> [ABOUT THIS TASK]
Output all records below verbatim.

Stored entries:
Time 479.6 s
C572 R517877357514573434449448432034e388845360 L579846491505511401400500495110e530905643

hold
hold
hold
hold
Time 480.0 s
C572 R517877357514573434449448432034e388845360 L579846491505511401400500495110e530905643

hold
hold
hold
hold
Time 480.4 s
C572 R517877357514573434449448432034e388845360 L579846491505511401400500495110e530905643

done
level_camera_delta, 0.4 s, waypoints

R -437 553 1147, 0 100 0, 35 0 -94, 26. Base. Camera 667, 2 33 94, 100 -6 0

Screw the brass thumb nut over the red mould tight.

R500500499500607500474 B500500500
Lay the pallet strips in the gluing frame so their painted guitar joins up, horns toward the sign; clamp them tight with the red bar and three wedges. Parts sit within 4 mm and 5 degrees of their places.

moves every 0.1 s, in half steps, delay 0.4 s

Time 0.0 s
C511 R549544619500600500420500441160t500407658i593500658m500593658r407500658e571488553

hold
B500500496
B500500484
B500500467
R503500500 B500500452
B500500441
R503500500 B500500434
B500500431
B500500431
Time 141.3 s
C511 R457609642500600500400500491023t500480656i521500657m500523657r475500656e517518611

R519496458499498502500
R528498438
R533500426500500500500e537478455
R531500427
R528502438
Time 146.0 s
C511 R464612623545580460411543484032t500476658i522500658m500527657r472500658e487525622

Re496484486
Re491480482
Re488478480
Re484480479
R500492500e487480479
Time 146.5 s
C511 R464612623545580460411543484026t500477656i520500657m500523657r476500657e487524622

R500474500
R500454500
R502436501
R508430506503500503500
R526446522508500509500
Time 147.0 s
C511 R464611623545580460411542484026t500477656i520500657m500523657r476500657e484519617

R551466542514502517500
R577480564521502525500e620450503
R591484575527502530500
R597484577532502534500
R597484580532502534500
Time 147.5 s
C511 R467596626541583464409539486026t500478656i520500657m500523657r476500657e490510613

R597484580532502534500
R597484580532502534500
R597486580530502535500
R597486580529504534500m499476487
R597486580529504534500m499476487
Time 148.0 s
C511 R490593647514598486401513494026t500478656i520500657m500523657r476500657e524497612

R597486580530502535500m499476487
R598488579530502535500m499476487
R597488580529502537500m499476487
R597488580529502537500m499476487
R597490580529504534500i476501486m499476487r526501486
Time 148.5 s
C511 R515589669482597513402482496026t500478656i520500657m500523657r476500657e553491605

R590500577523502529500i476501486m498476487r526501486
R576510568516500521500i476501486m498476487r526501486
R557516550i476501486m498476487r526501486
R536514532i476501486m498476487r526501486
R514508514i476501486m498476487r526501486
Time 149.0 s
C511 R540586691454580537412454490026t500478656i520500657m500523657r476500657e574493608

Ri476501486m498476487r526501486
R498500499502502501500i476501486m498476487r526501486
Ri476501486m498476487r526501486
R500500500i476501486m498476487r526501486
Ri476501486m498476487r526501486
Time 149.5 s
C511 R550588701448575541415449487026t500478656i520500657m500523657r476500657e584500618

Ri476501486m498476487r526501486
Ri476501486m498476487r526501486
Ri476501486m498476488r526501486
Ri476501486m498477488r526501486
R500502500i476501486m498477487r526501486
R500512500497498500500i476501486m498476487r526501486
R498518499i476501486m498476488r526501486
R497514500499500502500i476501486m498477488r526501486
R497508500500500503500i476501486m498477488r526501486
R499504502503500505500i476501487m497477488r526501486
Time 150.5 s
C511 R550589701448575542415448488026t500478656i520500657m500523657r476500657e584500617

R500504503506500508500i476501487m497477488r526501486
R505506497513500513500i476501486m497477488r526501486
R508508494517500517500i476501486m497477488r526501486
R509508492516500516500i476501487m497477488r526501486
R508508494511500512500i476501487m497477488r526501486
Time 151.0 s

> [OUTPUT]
Time 479.6 s
C572 R517877357514573434449448432034e388845360 L579846491505511401400500495110e530905643

hold
hold
hold
hold
Time 480.0 s
C572 R517877357514573434449448432034e388845360 L579846491505511401400500495110e530905643

hold
hold
hold
hold
Time 480.4 s
C572 R517877357514573434449448432034e388845360 L579846491505511401400500495110e530905643

done
level_camera_delta, 0.4 s, waypoints

R -437 553 1147, 0 100 0, 35 0 -94, 26. Base. Camera 667, 2 33 94, 100 -6 0

Screw the brass thumb nut over the red mould tight.

R500500499500607500474 B500500500
Lay the pallet strips in the gluing frame so their painted guitar joins up, horns toward the sign; clamp them tight with the red bar and three wedges. Parts sit within 4 mm and 5 degrees of their places.

moves every 0.1 s, in half steps, delay 0.4 s

Time 0.0 s
C511 R549544619500600500420500441160t500407658i593500658m500593658r407500658e571488553

hold
B500500496
B500500484
B500500467
R503500500 B500500452
B500500441
R503500500 B500500434
B500500431
B500500431
Time 141.3 s
C511 R457609642500600500400500491023t500480656i521500657m500523657r475500656e517518611

R519496458499498502500
R528498438
R533500426500500500500e537478455
R531500427
R528502438
Time 146.0 s
C511 R464612623545580460411543484032t500476658i522500658m500527657r472500658e487525622

Re496484486
Re491480482
Re488478480
Re484480479
R500492500e487480479
Time 146.5 s
C511 R464612623545580460411543484026t500477656i520500657m500523657r476500657e487524622

R500474500
R500454500
R502436501
R508430506503500503500
R526446522508500509500
Time 147.0 s
C511 R464611623545580460411542484026t500477656i520500657m500523657r476500657e484519617

R551466542514502517500
R577480564521502525500e620450503
R591484575527502530500
R597484577532502534500
R597484580532502534500
Time 147.5 s
C511 R467596626541583464409539486026t500478656i520500657m500523657r476500657e490510613

R597484580532502534500
R597484580532502534500
R597486580530502535500
R597486580529504534500m499476487
R597486580529504534500m499476487
Time 148.0 s
C511 R490593647514598486401513494026t500478656i520500657m500523657r476500657e524497612

R597486580530502535500m499476487
R598488579530502535500m499476487
R597488580529502537500m499476487
R597488580529502537500m499476487
R597490580529504534500i476501486m499476487r526501486
Time 148.5 s
C511 R515589669482597513402482496026t500478656i520500657m500523657r476500657e553491605

R590500577523502529500i476501486m498476487r526501486
R576510568516500521500i476501486m498476487r526501486
R557516550i476501486m498476487r526501486
R536514532i476501486m498476487r526501486
R514508514i476501486m498476487r526501486
Time 149.0 s
C511 R540586691454580537412454490026t500478656i520500657m500523657r476500657e574493608

Ri476501486m498476487r526501486
R498500499502502501500i476501486m498476487r526501486
Ri476501486m498476487r526501486
R500500500i476501486m498476487r526501486
Ri476501486m498476487r526501486
Time 149.5 s
C511 R550588701448575541415449487026t500478656i520500657m500523657r476500657e584500618

Ri476501486m498476487r526501486
Ri476501486m498476487r526501486
Ri476501486m498476488r526501486
Ri476501486m498477488r526501486
R500502500i476501486m498477487r526501486
R500512500497498500500i476501486m498476487r526501486
R498518499i476501486m498476488r526501486
R497514500499500502500i476501486m498477488r526501486
R497508500500500503500i476501486m498477488r526501486
R499504502503500505500i476501487m497477488r526501486
Time 150.5 s
C511 R550589701448575542415448488026t500478656i520500657m500523657r476500657e584500617

R500504503506500508500i476501487m497477488r526501486
R505506497513500513500i476501486m497477488r526501486
R508508494517500517500i476501486m497477488r526501486
R509508492516500516500i476501487m497477488r526501486
R508508494511500512500i476501487m497477488r526501486
Time 151.0 s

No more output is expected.